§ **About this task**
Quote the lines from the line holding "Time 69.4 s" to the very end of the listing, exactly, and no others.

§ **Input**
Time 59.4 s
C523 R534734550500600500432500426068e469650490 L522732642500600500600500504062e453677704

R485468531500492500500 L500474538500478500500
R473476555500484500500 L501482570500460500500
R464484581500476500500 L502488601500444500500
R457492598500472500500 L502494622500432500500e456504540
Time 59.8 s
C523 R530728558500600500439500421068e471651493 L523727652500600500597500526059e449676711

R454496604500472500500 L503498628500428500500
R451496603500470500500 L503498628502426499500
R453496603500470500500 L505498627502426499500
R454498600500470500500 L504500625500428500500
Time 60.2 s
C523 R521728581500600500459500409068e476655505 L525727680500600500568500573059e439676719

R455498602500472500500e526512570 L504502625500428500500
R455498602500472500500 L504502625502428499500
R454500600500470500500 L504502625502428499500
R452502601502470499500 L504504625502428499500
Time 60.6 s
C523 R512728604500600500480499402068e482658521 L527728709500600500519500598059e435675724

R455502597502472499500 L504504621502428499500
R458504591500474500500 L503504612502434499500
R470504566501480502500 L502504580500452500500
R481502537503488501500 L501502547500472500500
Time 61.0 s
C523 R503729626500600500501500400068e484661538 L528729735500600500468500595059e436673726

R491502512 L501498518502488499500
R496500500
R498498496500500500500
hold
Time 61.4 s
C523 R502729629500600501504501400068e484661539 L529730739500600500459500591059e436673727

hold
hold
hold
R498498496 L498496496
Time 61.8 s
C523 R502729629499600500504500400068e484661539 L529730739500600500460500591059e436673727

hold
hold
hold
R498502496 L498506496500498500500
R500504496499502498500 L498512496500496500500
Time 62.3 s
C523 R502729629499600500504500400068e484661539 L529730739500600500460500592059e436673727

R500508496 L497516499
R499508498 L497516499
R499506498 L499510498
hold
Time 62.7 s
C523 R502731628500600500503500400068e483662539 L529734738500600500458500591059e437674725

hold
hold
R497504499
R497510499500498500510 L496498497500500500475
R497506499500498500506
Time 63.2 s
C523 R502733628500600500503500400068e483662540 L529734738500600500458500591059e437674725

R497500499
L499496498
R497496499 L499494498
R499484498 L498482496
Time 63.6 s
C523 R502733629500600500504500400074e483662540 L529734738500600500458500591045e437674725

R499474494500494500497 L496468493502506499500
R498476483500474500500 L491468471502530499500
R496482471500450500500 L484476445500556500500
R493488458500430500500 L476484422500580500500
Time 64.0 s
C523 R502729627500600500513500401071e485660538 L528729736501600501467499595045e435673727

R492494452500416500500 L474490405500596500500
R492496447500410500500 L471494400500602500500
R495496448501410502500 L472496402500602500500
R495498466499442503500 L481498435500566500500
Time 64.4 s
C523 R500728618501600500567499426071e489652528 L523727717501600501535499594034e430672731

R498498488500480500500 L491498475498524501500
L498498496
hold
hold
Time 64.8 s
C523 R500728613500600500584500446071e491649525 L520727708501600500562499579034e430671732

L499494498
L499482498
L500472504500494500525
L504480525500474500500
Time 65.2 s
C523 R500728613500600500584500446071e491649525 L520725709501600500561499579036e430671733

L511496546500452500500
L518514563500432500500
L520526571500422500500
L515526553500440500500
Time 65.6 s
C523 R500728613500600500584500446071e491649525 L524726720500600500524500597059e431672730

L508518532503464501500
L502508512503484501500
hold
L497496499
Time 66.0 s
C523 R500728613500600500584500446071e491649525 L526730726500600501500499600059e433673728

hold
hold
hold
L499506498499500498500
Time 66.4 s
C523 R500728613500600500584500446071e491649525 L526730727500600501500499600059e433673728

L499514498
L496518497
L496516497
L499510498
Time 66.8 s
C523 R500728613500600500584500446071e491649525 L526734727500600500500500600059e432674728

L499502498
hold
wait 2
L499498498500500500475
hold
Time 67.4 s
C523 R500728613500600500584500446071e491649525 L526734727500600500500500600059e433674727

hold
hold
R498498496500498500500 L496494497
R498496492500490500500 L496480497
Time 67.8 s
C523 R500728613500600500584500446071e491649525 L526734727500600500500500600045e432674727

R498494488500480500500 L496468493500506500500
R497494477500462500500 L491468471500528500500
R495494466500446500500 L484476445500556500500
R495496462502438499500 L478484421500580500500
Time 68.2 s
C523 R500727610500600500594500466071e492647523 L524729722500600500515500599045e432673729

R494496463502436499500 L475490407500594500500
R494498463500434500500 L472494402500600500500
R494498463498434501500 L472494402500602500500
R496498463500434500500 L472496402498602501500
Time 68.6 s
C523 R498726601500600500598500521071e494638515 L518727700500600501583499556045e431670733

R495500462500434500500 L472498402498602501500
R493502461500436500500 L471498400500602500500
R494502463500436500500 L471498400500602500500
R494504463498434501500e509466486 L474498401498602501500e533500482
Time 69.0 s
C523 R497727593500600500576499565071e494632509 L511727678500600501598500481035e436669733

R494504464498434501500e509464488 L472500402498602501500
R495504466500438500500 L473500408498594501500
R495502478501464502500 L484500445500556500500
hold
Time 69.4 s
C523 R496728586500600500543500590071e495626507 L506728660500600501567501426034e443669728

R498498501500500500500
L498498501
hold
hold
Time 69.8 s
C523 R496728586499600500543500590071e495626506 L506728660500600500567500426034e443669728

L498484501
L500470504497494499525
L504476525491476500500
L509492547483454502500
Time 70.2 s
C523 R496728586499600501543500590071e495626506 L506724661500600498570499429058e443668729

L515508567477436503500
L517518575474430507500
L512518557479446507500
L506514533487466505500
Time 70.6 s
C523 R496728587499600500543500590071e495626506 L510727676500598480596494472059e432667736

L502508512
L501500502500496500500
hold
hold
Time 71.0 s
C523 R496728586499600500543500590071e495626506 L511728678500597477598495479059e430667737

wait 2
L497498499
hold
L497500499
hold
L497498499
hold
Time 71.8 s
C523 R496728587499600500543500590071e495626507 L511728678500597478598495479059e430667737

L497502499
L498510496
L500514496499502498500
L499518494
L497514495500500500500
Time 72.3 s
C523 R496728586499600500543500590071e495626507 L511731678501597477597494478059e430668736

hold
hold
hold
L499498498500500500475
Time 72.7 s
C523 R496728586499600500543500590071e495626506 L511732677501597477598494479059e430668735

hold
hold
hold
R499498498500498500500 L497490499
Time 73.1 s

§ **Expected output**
Time 69.4 s
C523 R496728586500600500543500590071e495626507 L506728660500600501567501426034e443669728

R498498501500500500500
L498498501
hold
hold
Time 69.8 s
C523 R496728586499600500543500590071e495626506 L506728660500600500567500426034e443669728

L498484501
L500470504497494499525
L504476525491476500500
L509492547483454502500
Time 70.2 s
C523 R496728586499600501543500590071e495626506 L506724661500600498570499429058e443668729

L515508567477436503500
L517518575474430507500
L512518557479446507500
L506514533487466505500
Time 70.6 s
C523 R496728587499600500543500590071e495626506 L510727676500598480596494472059e432667736

L502508512
L501500502500496500500
hold
hold
Time 71.0 s
C523 R496728586499600500543500590071e495626506 L511728678500597477598495479059e430667737

wait 2
L497498499
hold
L497500499
hold
L497498499
hold
Time 71.8 s
C523 R496728587499600500543500590071e495626507 L511728678500597478598495479059e430667737

L497502499
L498510496
L500514496499502498500
L499518494
L497514495500500500500
Time 72.3 s
C523 R496728586499600500543500590071e495626507 L511731678501597477597494478059e430668736

hold
hold
hold
L499498498500500500475
Time 72.7 s
C523 R496728586499600500543500590071e495626506 L511732677501597477598494479059e430668735

hold
hold
hold
R499498498500498500500 L497490499
Time 73.1 s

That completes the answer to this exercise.